The amount distributable to shareholders, however, may vary substantially from this estimate based on a number of factors, including the resolution of outstanding known and contingent liabilities, the possible assertion of claims that are currently unknown to the Company and costs incurred to wind down the Company's business. In particular, pursuant to the Company's Separation and Distribution Agreement with its former parent, Myriad Genetics, Inc., at the time of the Company's separation from Myriad Genetics in 2009, the Company assumed liability for certain pending or threatened legal matters related to the Company's business, and is obligated to indemnify Myriad Genetics for any liability arising out of such matters, including any costs of litigating such matters. Although the Company does not believe that any obligation it assumed under the Separation and Distribution Agreement will result in a material liability, it cannot predict with certainty the amount or timing of such liability, if any. The Board of Directors, in consultation with its advisors, has evaluated this contingent liability, as well as other matters, in order to make a determination about reasonable amounts to reserve, which is reflected in the estimated reserve described above.

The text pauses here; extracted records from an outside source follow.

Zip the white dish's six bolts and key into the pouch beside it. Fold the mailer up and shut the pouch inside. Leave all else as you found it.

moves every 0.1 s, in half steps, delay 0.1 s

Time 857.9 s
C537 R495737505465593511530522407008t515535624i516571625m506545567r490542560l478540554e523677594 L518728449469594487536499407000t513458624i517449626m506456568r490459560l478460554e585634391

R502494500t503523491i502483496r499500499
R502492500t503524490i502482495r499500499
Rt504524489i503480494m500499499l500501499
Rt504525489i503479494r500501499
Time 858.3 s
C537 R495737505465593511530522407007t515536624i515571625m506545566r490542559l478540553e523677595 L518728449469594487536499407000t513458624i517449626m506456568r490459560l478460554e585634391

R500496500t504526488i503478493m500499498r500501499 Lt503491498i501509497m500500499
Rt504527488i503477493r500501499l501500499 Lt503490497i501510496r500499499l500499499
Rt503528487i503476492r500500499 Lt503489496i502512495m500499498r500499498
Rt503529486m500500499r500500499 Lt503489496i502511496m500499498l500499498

Although the Board of Directors believes there is a reasonable possibility that a substantial amount of the contingency portion of the reserve will ultimately be distributed to the shareholders, Delaware law requires that the Company's Board of Directors make reasonable provision for contingent and unknown obligations in connection with a dissolution and liquidation of the Company, which requires that a portion of the Company's assets be reserved until the resolution of such matters. Further, if additional amounts are ultimately determined to be necessary to satisfy any of these obligations, shareholders may receive substantially less than the current estimates.

If, prior to its dissolution, the Company receives an offer for a transaction that will, in the view of the Board, provide superior value to shareholders than the value of the estimated distributions under the Plan of Dissolution, taking into account all factors that could affect valuation, including timing and certainty of payment or closing, credit market risks, proposed terms and other factors, the Plan of Dissolution and the dissolution could be abandoned in favor of such a transaction.